A technique considered to pose higher risk than reforestation is ocean iron fertilization (OIF). The iron helps stimulate greater growth of phytoplankton in nutrient-rich regions of the ocean. The photosynthesis in these microorganisms takes CO2 from the ocean’s surface and releases oxygen. When the microorganisms die or are eaten, about 5–30% of their biomass sinks to the ocean’s depths. Anthony Michaels of Proteus Environmental Technologies LLC in Los Angeles refers to OIF as “time shifting” since the carbon eventually gets reintroduced to the atmosphere after decades or centuries. Because of its relatively low price tag, OIF has become the focus of several companies interested in carbon removal technologies, presumably with the intent to sell carbon credits or offsets.

In 12 field studies conducted since 1993, OIF was found to stimulate increased phytoplankton growth (see the figure at left), but those studies were not conducted at sufficiently large spatial scales or adequately long time scales to address OIF’s efficacy in storing carbon. How much additional atmospheric CO2 would be removed, and how long would it be sequestered? Might the blooms include harmful algae, or could biochemical processes produce methane or nitrous oxide—more potent greenhouse gases?
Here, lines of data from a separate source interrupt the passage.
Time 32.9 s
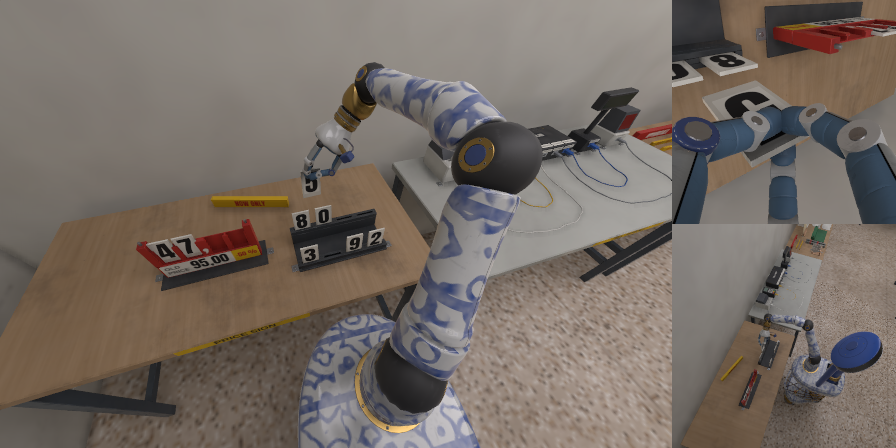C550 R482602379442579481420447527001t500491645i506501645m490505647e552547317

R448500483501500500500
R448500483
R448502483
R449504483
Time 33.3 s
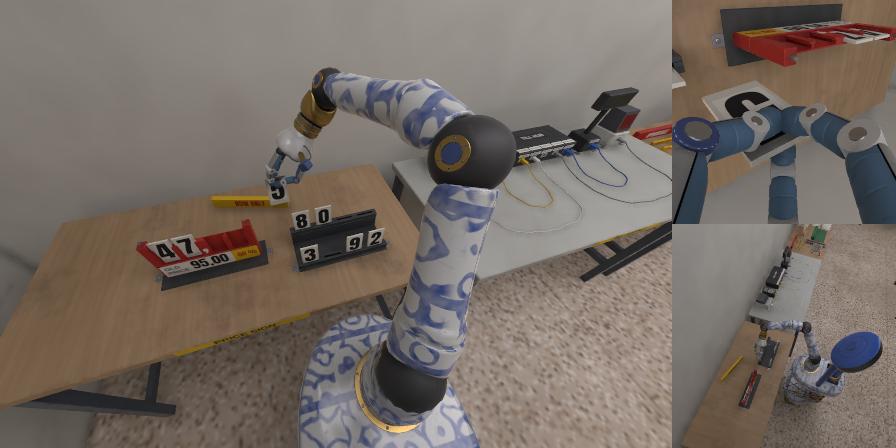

Michaels is among a group of 16 scientists who have publicly asserted that it would be premature to sell carbon offsets for OIF unless the method is shown to remove CO2, retain it for a quantifiable period of time, and have acceptable and predictable environmental impacts.

Raindrops contain some CO2, so that the drops constitute a weak carbonic acid. Over geologically long time periods, weathering by rainfall dissolves rocks such as magnesium silicate, with magnesium and bicarbonate ions washing eventually into the oceans. The bicarbonate ions can combine with calcium to form calcium carbonate. When the calcium carbonate sinks to the deep ocean, it is sequestered for more than 1000 years, and the carbon is eventually recycled through Earth’s mantle.

The oceans absorb about one-quarter of the CO2 added annually to the atmosphere. The absorption is dependent, among other factors, on the alkalinity of the oceans’ surface layer. As atmospheric CO2 has increased, so has the acidity of Earth’s oceans.

One of several ideas to accelerate the natural weathering cycle is to increase the oceans’ alkalinity. For example, House and others have proposed a scheme to remove hydrochloric acid electrochemically from the oceans and to neutralize it by reacting it with silicate rocks. To offset the output of 1 gigaton of carbon per year—one-seventh of today’s annual global emissions—House estimates that his weathering scheme would require a seawater flow rate equal to that of 100 large sewage treatment plants and the consumption of about 10 gigatons of basalt rock.

The enormous scale of such geoengineering schemes helps to under score the importance of getting things right.